The Company entered into a $300 million term loan and a $600 million revolving line of credit on June 22, 2011. The revolving line of credit contains a $20 million sublimit for letters of credit, a $20 million sublimit for swing line loans and a sublimit for multicurrency borrowings in Euros, Sterling and Japanese Yen. Proceeds from this new credit facility were used to retire the Company’s indebtedness under its 2005 Credit Facility and CCS Credit Facility, as described below. On March 13, 2012, the Company entered into the first amendment to the Credit Agreement. This Amendment added two United Kingdom entities as designated borrowers and added a $110 million foreign currency swing line of credit sub facility under the existing revolver, which allows for alternate currency borrowing on the swing line. Interest ranges from the sum of the Base Rate plus 0.25% to 1.25% or the Eurodollar Rate plus 1.25% to 2.25%. The term note is payable in quarterly installments and is due on the last business day of each March, June, September, and December with the final principal payment due in June 2016. Borrowings on the revolving line of credit are repayable at our option of one, two, three or six months after borrowing, depending on the term of the borrowing on the facility. Borrowings on the foreign swing line of credit are due no later than ten business days after such loan is made. This facility is referred to as the Credit Facility. Principal payments of $7.5 million were made on the term loan during the six months ended June 30, 2012.

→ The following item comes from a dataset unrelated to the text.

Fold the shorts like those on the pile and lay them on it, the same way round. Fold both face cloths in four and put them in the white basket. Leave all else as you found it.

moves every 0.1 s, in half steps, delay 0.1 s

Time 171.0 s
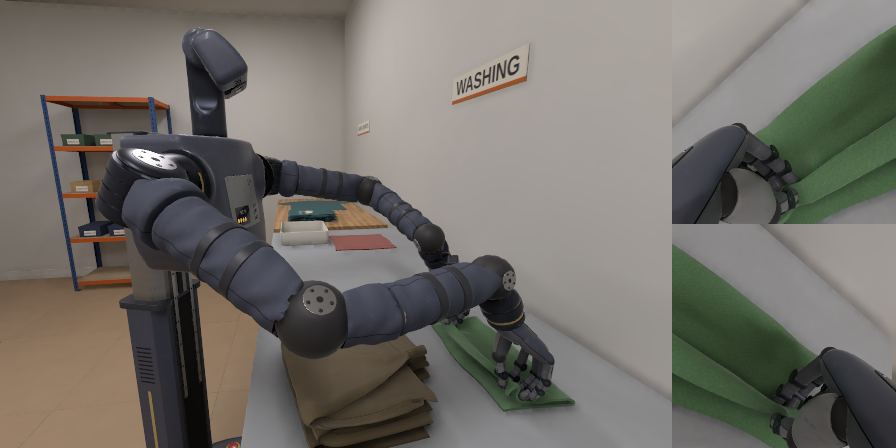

(b) The Company is party to a receivables purchase agreement (Securitization Facility) that was amended and restated for the fourth time as of October 29, 2007 and which has been amended seven times since then to add or remove purchasers, extend the facility termination date and remove all financial covenants. The current purchase limit under the Securitization Facility is $500 million. The Securitization Facility was amended for the seventh time on February 6, 2012 to add a new purchaser and extend the facility termination date to February 4, 2013. There is a program fee equal to the Commercial Paper Rate of 0.28%, plus 0.75% as of June 30, 2012. The unused facility fee is payable at a rate of 0.35% per annum as of June 30, 2012. The Securitization Facility provides for certain termination events, which includes nonpayment, upon the occurrence of which the administrator may declare the facility termination date to have occurred, may exercise certain enforcement rights with respect to the receivables, and may appoint a successor servicer, among other things.
(c) In connection with the Company’s acquisition of a Russian fuel card company, there is a final payment of $11.3 million due on December 15, 2013. The Company also is party to another acquisition agreement that includes contingent earn-out payments of $4.9 million, which is payable in three installments in December 2012, November 2013 and May 2016.